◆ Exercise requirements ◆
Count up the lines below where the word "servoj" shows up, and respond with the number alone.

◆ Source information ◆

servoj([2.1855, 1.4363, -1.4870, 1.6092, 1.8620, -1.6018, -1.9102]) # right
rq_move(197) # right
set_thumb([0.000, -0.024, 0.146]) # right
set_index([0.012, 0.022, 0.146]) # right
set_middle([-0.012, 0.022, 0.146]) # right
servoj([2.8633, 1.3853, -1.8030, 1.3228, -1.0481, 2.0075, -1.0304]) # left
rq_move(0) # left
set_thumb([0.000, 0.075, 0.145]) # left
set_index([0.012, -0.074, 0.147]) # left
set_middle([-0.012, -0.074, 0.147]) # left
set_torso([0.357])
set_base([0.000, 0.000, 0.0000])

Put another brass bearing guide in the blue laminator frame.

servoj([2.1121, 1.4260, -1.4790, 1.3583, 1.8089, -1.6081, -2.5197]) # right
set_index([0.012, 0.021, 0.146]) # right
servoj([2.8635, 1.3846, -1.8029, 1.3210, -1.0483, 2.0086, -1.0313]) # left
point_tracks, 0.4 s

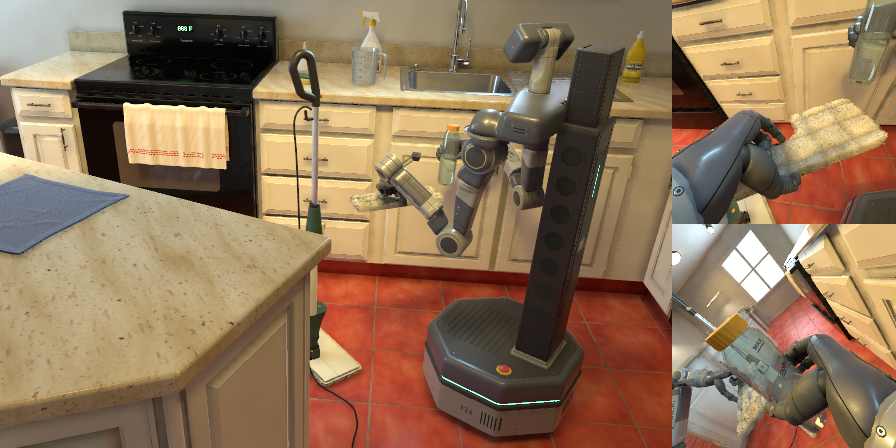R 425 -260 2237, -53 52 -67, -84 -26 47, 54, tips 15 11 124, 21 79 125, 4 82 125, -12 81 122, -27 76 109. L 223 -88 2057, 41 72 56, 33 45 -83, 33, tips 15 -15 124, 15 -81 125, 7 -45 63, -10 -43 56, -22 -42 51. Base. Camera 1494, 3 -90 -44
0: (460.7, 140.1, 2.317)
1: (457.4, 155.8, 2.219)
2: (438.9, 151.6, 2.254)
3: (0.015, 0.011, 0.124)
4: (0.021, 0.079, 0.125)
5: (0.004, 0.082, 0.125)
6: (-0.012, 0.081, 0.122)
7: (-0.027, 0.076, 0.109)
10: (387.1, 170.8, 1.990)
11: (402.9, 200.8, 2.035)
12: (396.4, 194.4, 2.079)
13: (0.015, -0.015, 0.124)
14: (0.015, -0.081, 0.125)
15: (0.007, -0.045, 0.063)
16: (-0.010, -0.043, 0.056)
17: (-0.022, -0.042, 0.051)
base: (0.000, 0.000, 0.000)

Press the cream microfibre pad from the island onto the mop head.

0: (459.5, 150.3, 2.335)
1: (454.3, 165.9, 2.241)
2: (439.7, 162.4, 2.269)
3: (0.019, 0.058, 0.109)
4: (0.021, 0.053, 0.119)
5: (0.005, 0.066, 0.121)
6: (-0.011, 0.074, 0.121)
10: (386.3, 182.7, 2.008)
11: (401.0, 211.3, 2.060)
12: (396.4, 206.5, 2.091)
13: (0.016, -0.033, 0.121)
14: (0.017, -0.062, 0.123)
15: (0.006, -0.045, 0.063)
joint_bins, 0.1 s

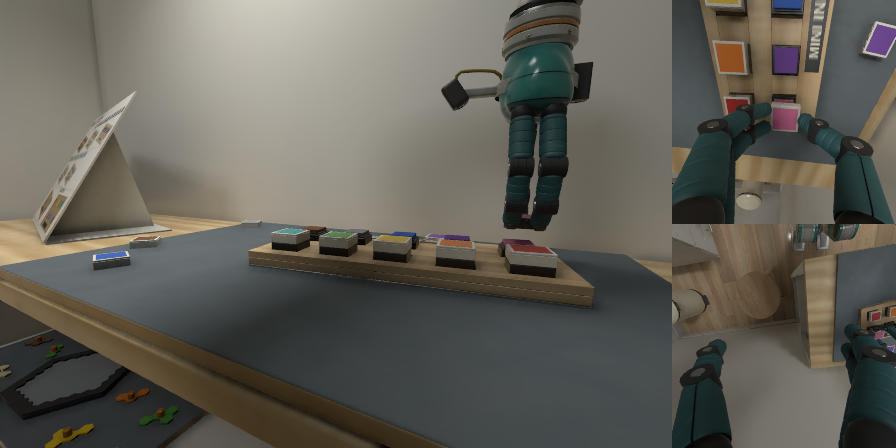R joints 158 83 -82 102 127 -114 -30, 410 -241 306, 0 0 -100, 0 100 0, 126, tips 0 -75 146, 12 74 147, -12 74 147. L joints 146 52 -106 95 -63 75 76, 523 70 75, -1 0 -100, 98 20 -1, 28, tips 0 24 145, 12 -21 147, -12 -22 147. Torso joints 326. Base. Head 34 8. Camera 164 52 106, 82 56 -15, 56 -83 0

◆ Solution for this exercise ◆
4